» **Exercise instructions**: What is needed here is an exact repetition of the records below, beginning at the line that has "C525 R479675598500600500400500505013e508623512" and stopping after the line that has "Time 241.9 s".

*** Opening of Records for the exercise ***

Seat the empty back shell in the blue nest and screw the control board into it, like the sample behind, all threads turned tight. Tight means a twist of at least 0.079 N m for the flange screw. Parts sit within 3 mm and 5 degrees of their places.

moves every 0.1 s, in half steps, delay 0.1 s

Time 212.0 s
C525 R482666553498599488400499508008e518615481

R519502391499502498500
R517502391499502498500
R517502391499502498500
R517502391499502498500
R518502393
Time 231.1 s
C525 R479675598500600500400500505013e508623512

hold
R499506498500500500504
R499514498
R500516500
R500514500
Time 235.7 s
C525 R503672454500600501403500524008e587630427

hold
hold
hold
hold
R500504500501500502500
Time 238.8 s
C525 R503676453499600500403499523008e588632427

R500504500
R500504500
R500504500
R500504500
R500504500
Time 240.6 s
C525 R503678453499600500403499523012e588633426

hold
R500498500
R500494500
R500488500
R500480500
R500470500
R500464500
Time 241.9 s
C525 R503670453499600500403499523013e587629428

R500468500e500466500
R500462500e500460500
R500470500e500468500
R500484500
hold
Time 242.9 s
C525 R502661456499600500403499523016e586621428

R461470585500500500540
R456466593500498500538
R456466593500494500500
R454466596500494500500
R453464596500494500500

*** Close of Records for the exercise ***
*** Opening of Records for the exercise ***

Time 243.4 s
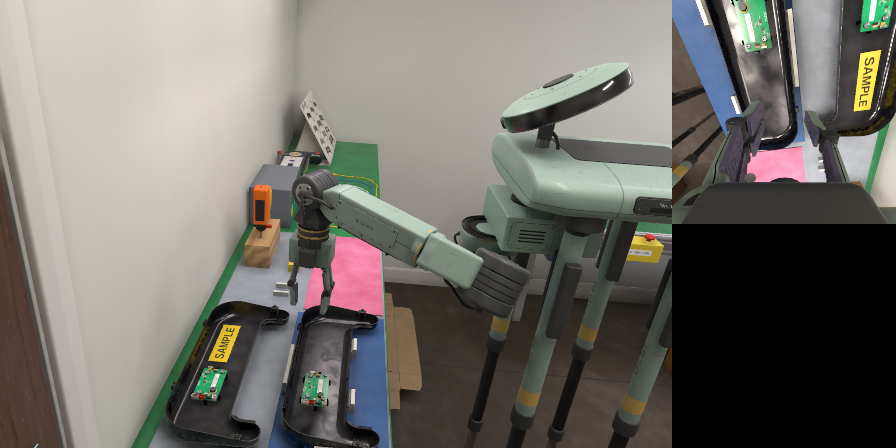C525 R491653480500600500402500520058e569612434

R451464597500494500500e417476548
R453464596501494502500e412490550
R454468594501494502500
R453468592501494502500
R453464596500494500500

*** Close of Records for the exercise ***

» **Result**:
C525 R479675598500600500400500505013e508623512

hold
R499506498500500500504
R499514498
R500516500
R500514500
Time 235.7 s
C525 R503672454500600501403500524008e587630427

hold
hold
hold
hold
R500504500501500502500
Time 238.8 s
C525 R503676453499600500403499523008e588632427

R500504500
R500504500
R500504500
R500504500
R500504500
Time 240.6 s
C525 R503678453499600500403499523012e588633426

hold
R500498500
R500494500
R500488500
R500480500
R500470500
R500464500
Time 241.9 s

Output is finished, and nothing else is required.